Warhammer 40k is all about rage. Violence, death, and destruction are the aesthetic, while stoic brooding and blind anger are the only acceptable emotions. The only species in the entire game one can consider “happy” is the Orks, who “luvva good krumpin’.” For anyone else, laughter is merely a sign of madness and the taint of heresy. There is no grief, only shame. There is no fear, only determination. At worst, despair is allowed but only as a seasoning; it’s there to make final stands and hopeless charges poignant and to highlight the virtues of dying for a cause, as opposed to living for one.
Grimdark Future is filled with uncertainty. The setting is all about upheaval, with even the most simplistic factions given multiple complex layers. The Chaos gods3 don’t want to feast on human blood, they just want to survive. The Robot Legion isn’t reclaiming their lost empire by burning away the messy infestation of organic life that spread during their slumber, they’re a slave rebellion struggling to get galactic recognition and protect themselves. The Battle Brothers aren’t a theocratic blood-cult devoted to burning away heretics, aliens, and immigrants; they’re homeless refugees who are struggling to survive in a dangerous corner of a galaxy they have no connection to. The Jackels have just developed space travel and are trying to establish a foothold. The Saurians have just woken up and are trying to protect their ancient race’s culture and reclaim stolen territory. The Alien Hives — locusts who devour resources to swell their numbers — are reeling from the discovery that there are other sentient beings in the Sirius sector. Even the Infected Colonies, the space-zombies who litter Sci-Fi Horror settings like confetti, are arguing among themselves whether they have the right to infect and kill other sentient beings to survive.

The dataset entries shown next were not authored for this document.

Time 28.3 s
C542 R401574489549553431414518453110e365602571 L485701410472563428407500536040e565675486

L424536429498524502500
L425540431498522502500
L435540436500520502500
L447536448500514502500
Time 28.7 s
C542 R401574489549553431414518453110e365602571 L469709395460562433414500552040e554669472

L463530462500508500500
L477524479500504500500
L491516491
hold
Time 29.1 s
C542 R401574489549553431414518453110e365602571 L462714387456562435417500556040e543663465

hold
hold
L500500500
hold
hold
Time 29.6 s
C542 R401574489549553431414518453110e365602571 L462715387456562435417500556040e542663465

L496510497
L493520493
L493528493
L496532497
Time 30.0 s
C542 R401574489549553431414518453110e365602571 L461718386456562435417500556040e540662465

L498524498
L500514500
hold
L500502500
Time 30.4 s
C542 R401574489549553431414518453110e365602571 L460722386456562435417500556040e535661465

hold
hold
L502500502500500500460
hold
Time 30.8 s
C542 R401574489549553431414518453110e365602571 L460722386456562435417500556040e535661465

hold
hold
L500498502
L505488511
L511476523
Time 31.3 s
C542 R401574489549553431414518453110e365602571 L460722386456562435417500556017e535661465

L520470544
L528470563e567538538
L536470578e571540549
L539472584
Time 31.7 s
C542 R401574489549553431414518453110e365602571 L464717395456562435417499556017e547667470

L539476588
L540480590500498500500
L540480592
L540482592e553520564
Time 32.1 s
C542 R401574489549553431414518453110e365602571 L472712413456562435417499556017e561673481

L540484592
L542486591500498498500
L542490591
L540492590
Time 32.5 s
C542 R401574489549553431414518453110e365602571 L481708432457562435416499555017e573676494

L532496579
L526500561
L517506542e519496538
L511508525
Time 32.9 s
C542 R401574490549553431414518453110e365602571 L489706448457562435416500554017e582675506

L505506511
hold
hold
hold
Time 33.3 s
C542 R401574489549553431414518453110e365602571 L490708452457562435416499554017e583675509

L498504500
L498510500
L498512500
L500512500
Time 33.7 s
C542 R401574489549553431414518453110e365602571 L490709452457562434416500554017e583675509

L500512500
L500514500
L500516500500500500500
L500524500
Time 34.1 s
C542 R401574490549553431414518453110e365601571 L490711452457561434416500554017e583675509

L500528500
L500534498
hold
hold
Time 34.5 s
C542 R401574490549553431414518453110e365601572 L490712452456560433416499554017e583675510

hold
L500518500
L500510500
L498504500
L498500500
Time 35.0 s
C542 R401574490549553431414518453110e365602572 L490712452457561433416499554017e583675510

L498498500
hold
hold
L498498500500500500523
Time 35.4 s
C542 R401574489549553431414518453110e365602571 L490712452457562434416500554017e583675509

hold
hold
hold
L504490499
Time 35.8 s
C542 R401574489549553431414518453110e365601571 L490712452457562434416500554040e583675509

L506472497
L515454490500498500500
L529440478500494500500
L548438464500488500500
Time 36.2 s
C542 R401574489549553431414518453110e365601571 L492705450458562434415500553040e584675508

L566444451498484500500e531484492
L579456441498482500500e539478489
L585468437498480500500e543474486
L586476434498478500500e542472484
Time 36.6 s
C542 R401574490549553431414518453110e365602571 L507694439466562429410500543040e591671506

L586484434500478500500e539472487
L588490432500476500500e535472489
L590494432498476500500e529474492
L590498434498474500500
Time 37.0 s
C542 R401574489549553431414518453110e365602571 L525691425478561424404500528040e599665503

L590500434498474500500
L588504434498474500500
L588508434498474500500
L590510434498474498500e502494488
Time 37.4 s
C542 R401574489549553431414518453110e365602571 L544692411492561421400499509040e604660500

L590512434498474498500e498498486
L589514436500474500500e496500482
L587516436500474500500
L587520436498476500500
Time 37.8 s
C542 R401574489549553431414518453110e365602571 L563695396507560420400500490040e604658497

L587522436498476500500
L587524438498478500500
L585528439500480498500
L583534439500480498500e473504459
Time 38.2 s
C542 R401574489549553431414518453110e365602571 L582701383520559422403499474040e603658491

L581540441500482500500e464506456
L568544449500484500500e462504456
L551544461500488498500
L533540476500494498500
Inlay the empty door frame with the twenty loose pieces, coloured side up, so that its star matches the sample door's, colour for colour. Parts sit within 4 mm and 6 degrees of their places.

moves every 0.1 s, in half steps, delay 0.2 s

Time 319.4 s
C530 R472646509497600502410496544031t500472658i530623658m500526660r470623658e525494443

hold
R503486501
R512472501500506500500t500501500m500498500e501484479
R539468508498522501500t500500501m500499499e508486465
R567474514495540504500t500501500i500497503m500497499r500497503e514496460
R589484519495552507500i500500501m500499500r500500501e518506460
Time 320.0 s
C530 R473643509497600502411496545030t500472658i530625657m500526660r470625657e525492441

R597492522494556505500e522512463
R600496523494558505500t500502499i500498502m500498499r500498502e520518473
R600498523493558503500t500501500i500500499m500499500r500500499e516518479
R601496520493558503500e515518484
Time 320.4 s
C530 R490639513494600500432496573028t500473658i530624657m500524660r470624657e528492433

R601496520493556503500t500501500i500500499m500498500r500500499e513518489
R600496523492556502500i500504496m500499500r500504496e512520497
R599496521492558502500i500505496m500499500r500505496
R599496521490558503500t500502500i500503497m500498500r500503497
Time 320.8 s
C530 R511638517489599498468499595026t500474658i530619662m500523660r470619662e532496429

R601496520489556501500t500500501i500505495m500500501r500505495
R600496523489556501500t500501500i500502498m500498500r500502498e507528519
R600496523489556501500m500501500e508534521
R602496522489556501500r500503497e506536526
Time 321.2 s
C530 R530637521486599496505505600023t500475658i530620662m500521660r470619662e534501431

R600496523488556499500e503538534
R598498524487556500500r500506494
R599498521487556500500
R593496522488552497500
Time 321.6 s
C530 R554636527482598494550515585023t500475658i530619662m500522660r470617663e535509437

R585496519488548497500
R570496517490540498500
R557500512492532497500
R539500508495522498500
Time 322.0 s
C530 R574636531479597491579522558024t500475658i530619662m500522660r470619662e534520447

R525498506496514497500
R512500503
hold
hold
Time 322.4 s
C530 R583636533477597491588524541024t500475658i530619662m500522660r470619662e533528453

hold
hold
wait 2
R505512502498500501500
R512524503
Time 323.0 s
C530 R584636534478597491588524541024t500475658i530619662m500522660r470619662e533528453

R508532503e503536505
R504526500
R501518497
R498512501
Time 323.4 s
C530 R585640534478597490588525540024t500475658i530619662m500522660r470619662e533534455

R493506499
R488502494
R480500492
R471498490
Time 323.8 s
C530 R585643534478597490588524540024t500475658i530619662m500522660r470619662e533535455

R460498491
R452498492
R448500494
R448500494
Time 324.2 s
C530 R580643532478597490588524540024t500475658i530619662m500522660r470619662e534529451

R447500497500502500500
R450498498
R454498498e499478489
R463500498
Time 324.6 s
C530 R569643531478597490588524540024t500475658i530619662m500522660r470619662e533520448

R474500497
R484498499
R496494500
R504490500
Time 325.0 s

Let me dwell on that for a moment. Can you imagine The Walking Dead if the zombies were having philosophical discussions about survival? How could that be anything but a comedy? The trope of Zombies is such a powerful one that it’s hard to defy it without spoofing it…and Grimdark Future is trying to be serious about giving the entire space-zombie species an existential crisis.
I don’t think there is any clearer mission-statement: in Grimdark Future, anyone can have sympathetic motives or ideals. Anyone could be a “good guy.” That doesn’t mean no one does awful things, or there is no “evil,” but that with the right perspective anyone could seem good.
In this setting, whichever side loses we have to shed a tear. There could be peace, shared resources, community, and diplomacy…but the past is too fraught, the present too fragile, the future too uncertain for war to ever truly be seen as a last resort. Survival is required, and even the brief moments of peace are little more than pauses. We could in fact call Grimdark Future a pre-grimdark setting; if it’s not there yet, we can easily see how it’s heading there…and each misstep along the way is one step closer.
In the grim darkness of Grimdark Future, all is upheaval.